Le syndrome de l’hippocampe.

« Le syndrome de l’hippocampe »

de Zoe Brisby

« Le syndrome de l’hippocampe » de Zoe Brisby chez les éditions Mazarine.

Brune, 35 ans, décide de faire un bébé toute seule n’ayant pas trouvé le père. Avec sa voisine et meilleure amie, elles partent au Danemark dans une clinique de fertilité afin de choisir le géniteur sur catalogue. Une aventure danoise les attende.

« Personne n’est parfait . Même pas moi! expliqua Maxine avec un clin d’oeil. Il faut changer les choses. Vous voyez des critères au lieu de voir des personnes. Les humains sont beaucoup plus qu’une liste de cases à cocher. Nous sommes plus complexes que cela, heureusement. Mais les Danois, avec leur rêve de mannequin Hugo Boss, ne sont pas parfaits. Ils ont des doutes, des angoisses, des défauts, ils évoluent, font des erreurs et essaient de les réparer. En cherchant la perfection, on passe à côté de sa vie. »

Dans « Le syndrome de l’hippocampe, Zoe Brisby aborde un sujet d’actualité, un sujet qui a, en fait, toujours été d’actualité: la maternité. Une femme peut-elle être heureuse sans enfant? Une femme peut-elle faire un enfant seule? Et en France, comment faire un bébé toute seule? On peut dire que nous sommes en plein dans l’actualité avec la loi adoptée de l’enfant pour toutes les femmes. Dans « Le syndrome de l’hippocampe », Zoe nous fait rencontrer Brune, une trentenaire célibataire dont la question de la maternité devient importante. N’ayant pas trouvé de compagnon et ayant l’horloge biologique qui s’agite, et aussi la société qui met la pression sur les femmes, Brune veut se rendre en Danemark dans une clinique pour une insémination. En Danemark car en France, cela n’est pas encore possible. Avec Justine, elles partent donc dans ce pays avec la promesse de trouver le bon donneur avec toutes les caractéristiques importantes aux yeux de Brune. 
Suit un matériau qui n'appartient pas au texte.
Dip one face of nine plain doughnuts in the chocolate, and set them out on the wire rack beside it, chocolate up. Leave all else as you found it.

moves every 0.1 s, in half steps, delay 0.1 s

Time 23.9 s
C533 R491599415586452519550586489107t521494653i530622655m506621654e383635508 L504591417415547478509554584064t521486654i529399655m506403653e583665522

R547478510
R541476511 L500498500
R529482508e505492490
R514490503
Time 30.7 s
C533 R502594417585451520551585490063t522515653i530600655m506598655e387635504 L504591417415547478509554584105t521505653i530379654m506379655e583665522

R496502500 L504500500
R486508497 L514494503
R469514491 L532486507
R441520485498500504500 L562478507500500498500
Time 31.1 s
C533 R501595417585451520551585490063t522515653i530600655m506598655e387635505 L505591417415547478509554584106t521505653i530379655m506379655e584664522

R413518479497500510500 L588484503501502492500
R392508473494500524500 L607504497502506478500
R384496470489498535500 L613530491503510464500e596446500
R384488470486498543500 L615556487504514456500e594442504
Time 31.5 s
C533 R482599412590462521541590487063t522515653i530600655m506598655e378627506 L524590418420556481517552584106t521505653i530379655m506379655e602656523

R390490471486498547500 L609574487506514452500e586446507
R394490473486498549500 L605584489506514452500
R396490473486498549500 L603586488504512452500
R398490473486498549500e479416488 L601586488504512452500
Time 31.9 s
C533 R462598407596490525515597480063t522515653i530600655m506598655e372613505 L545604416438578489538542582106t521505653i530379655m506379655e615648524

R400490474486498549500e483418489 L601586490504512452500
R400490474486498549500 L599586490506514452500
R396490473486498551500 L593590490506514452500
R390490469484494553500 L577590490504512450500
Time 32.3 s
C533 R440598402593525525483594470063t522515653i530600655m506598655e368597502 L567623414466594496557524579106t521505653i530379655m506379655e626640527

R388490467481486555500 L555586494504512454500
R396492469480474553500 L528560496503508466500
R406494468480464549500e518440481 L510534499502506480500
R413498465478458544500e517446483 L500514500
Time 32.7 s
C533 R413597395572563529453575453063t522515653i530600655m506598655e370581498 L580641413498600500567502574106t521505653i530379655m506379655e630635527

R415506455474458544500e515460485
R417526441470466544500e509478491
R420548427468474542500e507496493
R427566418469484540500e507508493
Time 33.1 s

Nous nous envolons au Danemark, voyage organisé par Justine, sans oublier une phobie de l’avion, celle de Justine. Elle la dépasse, plus ou moins, par amitié pour Brune, pour être près d’elle dans sa démarche. Un appartement Airbnb, un propriétaire plus que sympathique et qui parle français, ou plutôt belge d’où les expressions!! Puis il y les rencontres que font les deux filles, des rencontres fortuites, des rencontres qui leur donneront des conseils. Il y a leurs aventures plus drôles les unes que les autres. Leur discussion entre copines. Le véganisme de Justine. Et aussi le blog, le blog que tient Justine sur l’aventure de Brune, le blog qui grossit de jour en jour. Et du coup, il y est question aussi de la popularité sur les réseaux sociaux, au fait que Brune devient en quelque sorte « la mascotte » des femmes qui veulent un enfant. Mais avec toute cette agitation, Brune va se poser une question; veut-elle réellement un enfant seule? Pour quelles raisons y est-elle si attaché? Zoe fait que ses deux héroïnes vont se confier sur elles, sur leur passé et on ne peut que s’attacher à elles deux, même si Justine était un peu agaçante au début du roman! Et il y a encore beaucoup d’autres thèmes abordés dans « Le syndrome de l’hippocampe ». Ma lecture fut vraiment plaisante et j’ai forcément pensé à une amie avec qui j’ai déjà eu cette conversation: faire une bébé seule!!!

« Le syndrome de l’hippocampe » de Zoe Brisby chez Mazarine, 03 juin 2020.